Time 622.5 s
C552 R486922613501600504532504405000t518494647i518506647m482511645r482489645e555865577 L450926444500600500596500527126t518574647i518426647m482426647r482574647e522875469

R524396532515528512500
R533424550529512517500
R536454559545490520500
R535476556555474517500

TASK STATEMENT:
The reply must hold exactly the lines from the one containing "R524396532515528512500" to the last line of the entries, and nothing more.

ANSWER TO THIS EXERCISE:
R524396532515528512500
R533424550529512517500
R536454559545490520500
R535476556555474517500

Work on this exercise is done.